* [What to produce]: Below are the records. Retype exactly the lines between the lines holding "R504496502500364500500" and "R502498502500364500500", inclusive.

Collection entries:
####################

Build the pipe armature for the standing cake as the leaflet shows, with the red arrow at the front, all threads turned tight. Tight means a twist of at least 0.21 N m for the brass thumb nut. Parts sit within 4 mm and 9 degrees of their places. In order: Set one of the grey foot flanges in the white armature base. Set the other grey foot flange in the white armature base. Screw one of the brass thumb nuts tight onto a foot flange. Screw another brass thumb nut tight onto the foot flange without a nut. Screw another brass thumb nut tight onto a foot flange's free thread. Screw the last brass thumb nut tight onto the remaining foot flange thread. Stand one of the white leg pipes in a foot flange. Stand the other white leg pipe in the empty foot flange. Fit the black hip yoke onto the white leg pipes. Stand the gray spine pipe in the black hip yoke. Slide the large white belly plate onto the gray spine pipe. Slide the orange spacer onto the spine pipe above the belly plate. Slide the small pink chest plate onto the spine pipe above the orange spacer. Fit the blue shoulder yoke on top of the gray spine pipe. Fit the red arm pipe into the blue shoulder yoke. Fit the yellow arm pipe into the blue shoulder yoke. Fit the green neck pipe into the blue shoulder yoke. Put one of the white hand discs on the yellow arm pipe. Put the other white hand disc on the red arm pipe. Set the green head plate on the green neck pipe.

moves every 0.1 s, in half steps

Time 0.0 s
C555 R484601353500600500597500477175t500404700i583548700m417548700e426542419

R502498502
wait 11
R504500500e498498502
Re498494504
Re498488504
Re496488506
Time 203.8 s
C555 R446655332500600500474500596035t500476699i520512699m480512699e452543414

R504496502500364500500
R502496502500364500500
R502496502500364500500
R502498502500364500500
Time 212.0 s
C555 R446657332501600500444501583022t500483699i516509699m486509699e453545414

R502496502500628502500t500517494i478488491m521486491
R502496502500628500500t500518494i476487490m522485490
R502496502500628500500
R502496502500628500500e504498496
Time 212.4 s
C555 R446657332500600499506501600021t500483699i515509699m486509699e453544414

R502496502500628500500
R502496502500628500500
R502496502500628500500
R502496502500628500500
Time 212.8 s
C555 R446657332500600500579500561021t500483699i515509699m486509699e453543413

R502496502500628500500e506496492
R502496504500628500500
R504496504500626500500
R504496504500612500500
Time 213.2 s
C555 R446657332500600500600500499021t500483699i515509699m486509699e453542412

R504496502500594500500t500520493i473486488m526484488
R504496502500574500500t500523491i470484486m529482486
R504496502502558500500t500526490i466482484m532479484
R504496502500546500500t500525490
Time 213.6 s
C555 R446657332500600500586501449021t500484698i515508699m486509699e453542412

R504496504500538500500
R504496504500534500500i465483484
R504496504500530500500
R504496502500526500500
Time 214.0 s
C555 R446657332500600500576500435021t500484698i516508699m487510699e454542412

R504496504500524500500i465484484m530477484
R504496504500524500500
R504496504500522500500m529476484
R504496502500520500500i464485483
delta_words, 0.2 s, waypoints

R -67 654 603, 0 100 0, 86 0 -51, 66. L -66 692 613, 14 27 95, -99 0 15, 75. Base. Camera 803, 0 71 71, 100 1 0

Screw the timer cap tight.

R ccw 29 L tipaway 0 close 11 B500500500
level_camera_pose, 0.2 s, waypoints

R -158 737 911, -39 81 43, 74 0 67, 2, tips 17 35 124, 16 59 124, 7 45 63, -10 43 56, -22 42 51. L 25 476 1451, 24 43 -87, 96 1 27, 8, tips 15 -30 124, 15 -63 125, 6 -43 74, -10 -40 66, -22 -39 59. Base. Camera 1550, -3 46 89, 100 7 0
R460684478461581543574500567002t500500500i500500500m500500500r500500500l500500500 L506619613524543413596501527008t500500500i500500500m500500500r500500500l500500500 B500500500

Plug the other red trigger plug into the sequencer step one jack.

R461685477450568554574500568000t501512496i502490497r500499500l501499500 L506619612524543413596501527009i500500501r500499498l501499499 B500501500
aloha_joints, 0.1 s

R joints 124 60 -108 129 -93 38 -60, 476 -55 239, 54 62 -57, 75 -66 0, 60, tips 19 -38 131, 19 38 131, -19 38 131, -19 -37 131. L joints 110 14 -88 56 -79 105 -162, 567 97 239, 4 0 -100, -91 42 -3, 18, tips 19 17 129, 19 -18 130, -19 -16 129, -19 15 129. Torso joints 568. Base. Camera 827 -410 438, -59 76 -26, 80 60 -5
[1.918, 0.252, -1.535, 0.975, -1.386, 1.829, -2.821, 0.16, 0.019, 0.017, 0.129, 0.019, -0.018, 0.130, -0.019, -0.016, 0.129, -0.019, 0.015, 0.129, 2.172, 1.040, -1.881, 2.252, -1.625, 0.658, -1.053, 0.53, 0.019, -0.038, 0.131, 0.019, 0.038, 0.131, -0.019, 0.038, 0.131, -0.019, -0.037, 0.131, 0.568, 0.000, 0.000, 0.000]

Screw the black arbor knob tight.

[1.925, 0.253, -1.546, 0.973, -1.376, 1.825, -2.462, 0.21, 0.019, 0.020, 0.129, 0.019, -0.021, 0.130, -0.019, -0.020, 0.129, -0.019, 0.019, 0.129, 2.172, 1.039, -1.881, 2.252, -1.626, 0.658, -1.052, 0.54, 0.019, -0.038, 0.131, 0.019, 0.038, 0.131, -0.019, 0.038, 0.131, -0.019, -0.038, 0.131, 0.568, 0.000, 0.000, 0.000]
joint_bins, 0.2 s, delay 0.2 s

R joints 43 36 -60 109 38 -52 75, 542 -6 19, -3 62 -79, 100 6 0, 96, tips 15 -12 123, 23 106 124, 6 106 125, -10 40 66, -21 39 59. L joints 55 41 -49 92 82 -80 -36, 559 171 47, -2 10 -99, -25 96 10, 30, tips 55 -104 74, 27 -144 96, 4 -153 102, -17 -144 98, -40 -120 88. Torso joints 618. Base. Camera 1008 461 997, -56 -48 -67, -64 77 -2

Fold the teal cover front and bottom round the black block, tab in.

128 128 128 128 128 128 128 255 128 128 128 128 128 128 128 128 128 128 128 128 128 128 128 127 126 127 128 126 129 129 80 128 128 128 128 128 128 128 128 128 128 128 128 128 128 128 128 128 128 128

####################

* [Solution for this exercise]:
R504496502500364500500
R502496502500364500500
R502496502500364500500
R502498502500364500500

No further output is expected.